As was repeatedly explained by defense attorneys to the jury, this case is not about who or what. The three defendants all concede they were involved in violating NCAA rules by paying the families of top recruits so they would sign with schools sponsored by Adidas. They just don’t believe that rises to a federal offense.
“NCAA rules are not the laws of the country,” said Casey Donnelly, the attorney for Gatto.
Each man is charged with one count of wire fraud and one count of conspiracy to commit wire fraud. Gatto is facing an additional charge of wire fraud as well.
With the facts established, and sure to be proven in extensive wiretap and secret video recordings, the case is about the why – or the intent.
Can the government prove the three men were trying to harm and defraud the schools they shipped recruits too? The prosecution’s position is that by paying recruits or their families, the men made the players ineligible and thus set the schools up for costly NCAA violations.
The defendants counter they were trying to help the schools get better players and thus better teams and did so at the request, either direct or implied, of basketball coaches.
“If a basketball coach went to Jim [Gatto] and said he wanted a particular player on that team and asked to make that happen, Jim would understand … I’ll help the family out financially,” Donnelly said.
Which brings the case to the question of how much, if anything, the jury should hear about Louisville’s stripper scandal when hearing about its recruiting scandal.
The government doesn’t want it mentioned. They are holding the line that schools do not want to commit NCAA violations and take this entire concept of compliance very seriously.
The defense points to the real world and just laughs. The entire sport is a hustle, the NCAA is just a bunch of mall cops.
“The NCAA is like a kid’s after-school soccer league,” Donnelly told jurors. “Only if the soccer league brought in a billion dollars in revenue.”
Her point? If you play a kid who is somehow ineligible, say by age, you might get in trouble. You don’t get indicted and hauled into federal court for defrauding the league.
The feds see it differently. They acknowledge basketball coaches either imply or directly ask for help, but say they don’t represent the school, even if they are the highest paid and most famous employees. They even have Louisville’s senior associate athletic director for compliance, John Carns, on the witness list to testify about how hard the school works to avoid cheating.

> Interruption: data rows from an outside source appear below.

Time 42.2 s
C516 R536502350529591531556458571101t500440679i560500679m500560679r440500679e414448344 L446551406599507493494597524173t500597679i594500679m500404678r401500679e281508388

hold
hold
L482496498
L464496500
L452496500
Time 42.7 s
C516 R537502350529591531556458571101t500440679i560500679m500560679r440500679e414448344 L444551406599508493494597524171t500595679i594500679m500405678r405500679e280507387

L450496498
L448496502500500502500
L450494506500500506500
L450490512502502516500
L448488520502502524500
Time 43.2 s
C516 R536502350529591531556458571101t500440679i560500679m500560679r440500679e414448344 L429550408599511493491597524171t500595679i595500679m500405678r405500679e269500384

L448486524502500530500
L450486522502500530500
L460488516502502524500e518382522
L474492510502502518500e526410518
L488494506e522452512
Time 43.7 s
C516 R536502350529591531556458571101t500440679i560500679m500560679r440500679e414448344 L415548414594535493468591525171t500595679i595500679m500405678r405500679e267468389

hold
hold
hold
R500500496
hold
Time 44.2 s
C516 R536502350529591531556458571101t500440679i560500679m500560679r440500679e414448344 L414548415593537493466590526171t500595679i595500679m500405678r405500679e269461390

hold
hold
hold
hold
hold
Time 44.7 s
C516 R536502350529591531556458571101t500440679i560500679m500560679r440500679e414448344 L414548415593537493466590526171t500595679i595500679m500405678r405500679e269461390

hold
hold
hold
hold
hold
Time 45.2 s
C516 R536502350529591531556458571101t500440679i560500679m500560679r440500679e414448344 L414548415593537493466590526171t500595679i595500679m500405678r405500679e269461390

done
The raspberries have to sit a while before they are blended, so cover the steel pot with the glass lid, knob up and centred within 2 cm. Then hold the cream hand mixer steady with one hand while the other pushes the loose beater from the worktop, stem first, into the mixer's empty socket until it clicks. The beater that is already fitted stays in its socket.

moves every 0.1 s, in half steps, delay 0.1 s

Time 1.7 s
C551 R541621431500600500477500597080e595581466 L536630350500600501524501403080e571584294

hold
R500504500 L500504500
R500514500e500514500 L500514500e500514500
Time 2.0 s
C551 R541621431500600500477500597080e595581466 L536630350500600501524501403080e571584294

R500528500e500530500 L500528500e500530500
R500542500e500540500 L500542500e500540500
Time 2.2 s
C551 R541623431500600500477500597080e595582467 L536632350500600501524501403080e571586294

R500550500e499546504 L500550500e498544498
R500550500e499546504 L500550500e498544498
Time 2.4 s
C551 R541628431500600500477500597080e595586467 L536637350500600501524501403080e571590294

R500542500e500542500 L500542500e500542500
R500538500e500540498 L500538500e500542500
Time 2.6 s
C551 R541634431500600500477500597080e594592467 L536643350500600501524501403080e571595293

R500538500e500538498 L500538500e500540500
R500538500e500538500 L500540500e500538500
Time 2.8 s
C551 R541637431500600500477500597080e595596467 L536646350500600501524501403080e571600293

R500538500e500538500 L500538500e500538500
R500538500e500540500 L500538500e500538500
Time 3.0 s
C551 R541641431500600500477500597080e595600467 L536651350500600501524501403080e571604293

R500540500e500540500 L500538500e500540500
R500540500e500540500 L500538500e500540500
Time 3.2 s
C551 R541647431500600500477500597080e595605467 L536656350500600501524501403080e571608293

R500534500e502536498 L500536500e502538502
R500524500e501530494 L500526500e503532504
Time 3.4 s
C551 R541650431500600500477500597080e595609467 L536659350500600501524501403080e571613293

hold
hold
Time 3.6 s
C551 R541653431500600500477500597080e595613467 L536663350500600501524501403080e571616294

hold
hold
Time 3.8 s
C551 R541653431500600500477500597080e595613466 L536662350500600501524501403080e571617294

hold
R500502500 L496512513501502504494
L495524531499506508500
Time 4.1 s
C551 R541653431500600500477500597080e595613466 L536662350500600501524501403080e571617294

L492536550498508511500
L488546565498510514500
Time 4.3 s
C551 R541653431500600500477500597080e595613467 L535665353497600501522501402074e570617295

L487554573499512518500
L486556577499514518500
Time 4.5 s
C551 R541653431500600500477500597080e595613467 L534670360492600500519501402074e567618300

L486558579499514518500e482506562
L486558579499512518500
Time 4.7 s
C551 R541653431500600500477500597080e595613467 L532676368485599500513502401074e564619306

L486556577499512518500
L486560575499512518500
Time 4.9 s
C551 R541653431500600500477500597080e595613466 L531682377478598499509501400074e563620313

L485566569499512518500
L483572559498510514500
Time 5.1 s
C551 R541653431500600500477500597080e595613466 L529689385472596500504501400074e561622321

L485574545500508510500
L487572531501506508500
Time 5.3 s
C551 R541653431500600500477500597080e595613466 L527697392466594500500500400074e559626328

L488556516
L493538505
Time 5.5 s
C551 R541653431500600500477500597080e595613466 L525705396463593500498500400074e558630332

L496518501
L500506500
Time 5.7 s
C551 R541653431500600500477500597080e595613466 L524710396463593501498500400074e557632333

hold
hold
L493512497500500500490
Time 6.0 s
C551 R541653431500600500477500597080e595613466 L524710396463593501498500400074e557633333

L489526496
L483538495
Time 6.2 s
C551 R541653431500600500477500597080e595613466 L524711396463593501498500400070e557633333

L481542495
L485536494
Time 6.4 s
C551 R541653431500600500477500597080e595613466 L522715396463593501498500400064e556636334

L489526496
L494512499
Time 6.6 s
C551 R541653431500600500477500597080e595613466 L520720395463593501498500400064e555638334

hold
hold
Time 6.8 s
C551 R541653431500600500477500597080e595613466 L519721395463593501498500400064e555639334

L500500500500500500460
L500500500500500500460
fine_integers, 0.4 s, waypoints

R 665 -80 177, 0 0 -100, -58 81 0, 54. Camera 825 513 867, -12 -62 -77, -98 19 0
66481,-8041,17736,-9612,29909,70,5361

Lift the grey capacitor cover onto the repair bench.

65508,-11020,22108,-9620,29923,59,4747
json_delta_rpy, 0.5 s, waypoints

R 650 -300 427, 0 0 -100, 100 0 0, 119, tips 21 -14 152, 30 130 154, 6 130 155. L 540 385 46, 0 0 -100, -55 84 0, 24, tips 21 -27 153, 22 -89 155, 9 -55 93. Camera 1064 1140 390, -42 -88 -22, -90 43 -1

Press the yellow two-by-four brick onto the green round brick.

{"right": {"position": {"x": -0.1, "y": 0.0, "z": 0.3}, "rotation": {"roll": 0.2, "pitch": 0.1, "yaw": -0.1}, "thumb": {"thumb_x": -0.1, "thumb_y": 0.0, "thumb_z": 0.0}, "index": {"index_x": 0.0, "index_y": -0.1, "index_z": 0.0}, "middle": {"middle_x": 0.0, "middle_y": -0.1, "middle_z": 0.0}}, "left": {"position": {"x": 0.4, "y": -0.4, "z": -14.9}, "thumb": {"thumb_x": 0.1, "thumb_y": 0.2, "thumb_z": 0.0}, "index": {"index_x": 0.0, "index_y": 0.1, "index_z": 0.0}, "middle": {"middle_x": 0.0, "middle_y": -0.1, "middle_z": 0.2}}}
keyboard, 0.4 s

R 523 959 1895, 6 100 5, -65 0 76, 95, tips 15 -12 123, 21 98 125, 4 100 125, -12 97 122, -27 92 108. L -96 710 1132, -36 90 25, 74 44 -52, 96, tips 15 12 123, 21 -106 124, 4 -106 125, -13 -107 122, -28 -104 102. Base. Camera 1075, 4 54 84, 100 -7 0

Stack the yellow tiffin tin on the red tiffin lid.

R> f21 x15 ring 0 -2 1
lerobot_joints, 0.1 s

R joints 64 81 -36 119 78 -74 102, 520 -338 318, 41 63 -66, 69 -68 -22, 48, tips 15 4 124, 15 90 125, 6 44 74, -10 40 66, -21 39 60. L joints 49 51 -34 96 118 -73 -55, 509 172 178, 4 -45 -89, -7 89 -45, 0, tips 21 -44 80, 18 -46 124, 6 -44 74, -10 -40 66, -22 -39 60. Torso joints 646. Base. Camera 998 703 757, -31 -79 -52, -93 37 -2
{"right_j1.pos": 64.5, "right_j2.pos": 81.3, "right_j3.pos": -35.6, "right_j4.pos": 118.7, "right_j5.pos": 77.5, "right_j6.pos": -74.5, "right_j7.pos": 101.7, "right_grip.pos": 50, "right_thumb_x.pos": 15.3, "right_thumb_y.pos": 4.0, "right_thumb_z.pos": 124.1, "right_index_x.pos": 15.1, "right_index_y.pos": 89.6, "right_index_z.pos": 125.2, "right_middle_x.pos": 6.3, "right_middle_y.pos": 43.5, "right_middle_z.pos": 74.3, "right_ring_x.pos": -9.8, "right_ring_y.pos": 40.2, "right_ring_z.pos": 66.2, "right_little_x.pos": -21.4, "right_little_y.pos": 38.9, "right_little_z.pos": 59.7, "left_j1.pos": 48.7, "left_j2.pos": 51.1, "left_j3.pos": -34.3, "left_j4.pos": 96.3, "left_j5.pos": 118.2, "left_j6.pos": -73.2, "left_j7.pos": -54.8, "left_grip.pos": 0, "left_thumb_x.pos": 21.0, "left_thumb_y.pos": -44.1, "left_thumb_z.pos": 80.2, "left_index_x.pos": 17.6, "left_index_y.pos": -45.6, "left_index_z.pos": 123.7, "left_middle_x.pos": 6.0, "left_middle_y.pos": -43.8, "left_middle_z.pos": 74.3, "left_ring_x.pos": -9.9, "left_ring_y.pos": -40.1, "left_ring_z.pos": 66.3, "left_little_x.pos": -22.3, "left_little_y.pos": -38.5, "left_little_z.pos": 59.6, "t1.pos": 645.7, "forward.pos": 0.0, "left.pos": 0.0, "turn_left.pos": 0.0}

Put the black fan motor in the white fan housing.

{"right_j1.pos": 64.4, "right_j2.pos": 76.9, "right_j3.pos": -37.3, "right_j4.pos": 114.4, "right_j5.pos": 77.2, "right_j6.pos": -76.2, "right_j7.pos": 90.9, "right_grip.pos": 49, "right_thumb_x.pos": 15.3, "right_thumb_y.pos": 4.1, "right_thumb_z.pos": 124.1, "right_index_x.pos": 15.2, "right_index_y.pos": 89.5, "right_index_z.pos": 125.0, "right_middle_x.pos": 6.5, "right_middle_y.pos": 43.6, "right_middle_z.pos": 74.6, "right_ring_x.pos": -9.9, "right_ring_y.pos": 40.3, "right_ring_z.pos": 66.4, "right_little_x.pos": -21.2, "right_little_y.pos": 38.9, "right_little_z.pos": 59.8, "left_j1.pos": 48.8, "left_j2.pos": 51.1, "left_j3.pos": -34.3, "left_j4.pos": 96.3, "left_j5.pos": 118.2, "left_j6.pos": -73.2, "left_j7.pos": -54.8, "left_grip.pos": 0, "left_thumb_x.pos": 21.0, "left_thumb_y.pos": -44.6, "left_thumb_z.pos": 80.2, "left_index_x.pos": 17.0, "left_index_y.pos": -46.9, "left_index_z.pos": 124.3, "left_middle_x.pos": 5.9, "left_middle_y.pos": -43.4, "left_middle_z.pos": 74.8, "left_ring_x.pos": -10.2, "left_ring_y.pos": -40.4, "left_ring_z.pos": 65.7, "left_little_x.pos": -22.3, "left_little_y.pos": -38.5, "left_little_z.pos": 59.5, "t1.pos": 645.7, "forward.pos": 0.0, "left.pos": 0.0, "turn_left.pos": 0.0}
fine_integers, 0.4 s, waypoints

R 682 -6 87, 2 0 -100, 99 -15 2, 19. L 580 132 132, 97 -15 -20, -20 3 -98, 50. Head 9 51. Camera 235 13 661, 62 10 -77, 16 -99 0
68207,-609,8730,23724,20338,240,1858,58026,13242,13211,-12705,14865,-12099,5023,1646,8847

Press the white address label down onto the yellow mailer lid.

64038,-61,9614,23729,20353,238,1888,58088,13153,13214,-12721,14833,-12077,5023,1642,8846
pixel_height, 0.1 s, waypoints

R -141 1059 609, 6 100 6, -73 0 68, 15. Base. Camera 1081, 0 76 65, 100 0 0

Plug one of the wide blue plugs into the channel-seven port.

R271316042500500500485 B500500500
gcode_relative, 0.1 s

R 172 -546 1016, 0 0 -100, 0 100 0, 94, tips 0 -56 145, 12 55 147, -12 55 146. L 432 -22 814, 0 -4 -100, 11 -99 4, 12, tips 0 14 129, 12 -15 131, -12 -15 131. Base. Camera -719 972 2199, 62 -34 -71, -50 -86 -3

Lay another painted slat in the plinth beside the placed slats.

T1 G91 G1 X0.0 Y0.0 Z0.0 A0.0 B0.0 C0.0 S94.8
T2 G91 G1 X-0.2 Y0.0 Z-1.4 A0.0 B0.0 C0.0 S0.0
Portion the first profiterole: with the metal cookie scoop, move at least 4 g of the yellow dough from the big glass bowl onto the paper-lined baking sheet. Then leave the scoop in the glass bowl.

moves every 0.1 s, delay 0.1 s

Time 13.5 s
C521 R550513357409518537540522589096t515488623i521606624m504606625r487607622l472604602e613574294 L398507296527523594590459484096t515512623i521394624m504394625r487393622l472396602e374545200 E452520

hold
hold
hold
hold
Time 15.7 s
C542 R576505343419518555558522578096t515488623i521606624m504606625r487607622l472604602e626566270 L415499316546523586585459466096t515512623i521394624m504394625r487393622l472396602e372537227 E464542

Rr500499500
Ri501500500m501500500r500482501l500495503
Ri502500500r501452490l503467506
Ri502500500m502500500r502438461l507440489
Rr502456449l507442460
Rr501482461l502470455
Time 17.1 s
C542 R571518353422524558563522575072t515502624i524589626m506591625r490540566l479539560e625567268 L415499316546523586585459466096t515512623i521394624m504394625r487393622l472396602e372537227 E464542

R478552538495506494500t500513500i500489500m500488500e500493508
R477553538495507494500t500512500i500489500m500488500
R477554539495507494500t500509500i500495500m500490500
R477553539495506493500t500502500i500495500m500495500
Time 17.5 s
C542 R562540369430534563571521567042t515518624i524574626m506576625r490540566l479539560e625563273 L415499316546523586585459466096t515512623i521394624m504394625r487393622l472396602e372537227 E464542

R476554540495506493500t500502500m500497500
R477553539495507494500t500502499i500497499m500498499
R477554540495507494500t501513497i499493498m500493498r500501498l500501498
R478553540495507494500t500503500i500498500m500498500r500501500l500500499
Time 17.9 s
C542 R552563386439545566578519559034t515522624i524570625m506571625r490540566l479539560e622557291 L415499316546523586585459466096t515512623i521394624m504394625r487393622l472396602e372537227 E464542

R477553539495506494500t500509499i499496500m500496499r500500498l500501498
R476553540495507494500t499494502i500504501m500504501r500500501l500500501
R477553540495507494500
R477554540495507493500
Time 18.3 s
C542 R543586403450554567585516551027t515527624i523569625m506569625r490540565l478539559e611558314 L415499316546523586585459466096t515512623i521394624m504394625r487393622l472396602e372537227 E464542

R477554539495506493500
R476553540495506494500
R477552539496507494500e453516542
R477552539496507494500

The defense is countering that all you need to know about Louisville, or all of college basketball, is the stripper scandal. It was a huge story and brought about major sanctions, including the vacating of the team’s 2013 NCAA title. However, no coach or staff member, including Rick Pitino or even Carns himself, was fired because of it.
Instead, it was business as usual. On secret video that is expected to be played at the trial, a Louisville assistant is heard discussing the plan to land Bowen and even notes, “We’re on probation so we have to be careful.”
If you’re Christian Dawkins, 22 years old and new to the business at the time, how could you believe Louisville ever did or ever will care about NCAA rules? If it’s allowed to be brought in front of a jury that might be shocked by the depravity, it would be a huge boon to the defense.
That’s up to Judge Kaplan, though, who hasn’t yet made a ruling. Late Tuesday he seemed miffed he was even being asked to sort it out and would like the two sides to work it out themselves. He doesn’t seem inclined to allow too much.
“Do we want to get into a trial about the last Louisville problem?” Kaplan asked.
If the problems never end – and they never do in college sports – then why not?